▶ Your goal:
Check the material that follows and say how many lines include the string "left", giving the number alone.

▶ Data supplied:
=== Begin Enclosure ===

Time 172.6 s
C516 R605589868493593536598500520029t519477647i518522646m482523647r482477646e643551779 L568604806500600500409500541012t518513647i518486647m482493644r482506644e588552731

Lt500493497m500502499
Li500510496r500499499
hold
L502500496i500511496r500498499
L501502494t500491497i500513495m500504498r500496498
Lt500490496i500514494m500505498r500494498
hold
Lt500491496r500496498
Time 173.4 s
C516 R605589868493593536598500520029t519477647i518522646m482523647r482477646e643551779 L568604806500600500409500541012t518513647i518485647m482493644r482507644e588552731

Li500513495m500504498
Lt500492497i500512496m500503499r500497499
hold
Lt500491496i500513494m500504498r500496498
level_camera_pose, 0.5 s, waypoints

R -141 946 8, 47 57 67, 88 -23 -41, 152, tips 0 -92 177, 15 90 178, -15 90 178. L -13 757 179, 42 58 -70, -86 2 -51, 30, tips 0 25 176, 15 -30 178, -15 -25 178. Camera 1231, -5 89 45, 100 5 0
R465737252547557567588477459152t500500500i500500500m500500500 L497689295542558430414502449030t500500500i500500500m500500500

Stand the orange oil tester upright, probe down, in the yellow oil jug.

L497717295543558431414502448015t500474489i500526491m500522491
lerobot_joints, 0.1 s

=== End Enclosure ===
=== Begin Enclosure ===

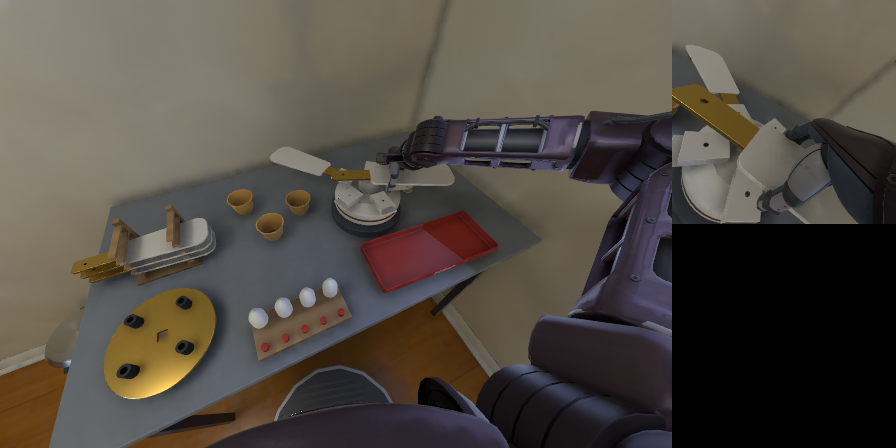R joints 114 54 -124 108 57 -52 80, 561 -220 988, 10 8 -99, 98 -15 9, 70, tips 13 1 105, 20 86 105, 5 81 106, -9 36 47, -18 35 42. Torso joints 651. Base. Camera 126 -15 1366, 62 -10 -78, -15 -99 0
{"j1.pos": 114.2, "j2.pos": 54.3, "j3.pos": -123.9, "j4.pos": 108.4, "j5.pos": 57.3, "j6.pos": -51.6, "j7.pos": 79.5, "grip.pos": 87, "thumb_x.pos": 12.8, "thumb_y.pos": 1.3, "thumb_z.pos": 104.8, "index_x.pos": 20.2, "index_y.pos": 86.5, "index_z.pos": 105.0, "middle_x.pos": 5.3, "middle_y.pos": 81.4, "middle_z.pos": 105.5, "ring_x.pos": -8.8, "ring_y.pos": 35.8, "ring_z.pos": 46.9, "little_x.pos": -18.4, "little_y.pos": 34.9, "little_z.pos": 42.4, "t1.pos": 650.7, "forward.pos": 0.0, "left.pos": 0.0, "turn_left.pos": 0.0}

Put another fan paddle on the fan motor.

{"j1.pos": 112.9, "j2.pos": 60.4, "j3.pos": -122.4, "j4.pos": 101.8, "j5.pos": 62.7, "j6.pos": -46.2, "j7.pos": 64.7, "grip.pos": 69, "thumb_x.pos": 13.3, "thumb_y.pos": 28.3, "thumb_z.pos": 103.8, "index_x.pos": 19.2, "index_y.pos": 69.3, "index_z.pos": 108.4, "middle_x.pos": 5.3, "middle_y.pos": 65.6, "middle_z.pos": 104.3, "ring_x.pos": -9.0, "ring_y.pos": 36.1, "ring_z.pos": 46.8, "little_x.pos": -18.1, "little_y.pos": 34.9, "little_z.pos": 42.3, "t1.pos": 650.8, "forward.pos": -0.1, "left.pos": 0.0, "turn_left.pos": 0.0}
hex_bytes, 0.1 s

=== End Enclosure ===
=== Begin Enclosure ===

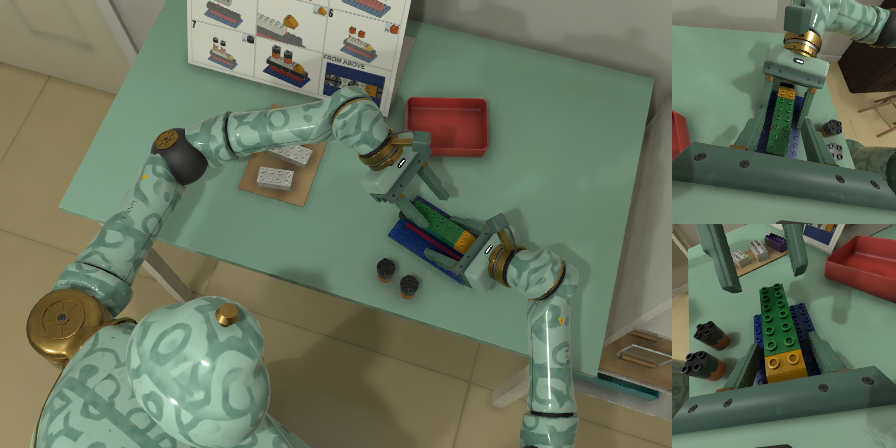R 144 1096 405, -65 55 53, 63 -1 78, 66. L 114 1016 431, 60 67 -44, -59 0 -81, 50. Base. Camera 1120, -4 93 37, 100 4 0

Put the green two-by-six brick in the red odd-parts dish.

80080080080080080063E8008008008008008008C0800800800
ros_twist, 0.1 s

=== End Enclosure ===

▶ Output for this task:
2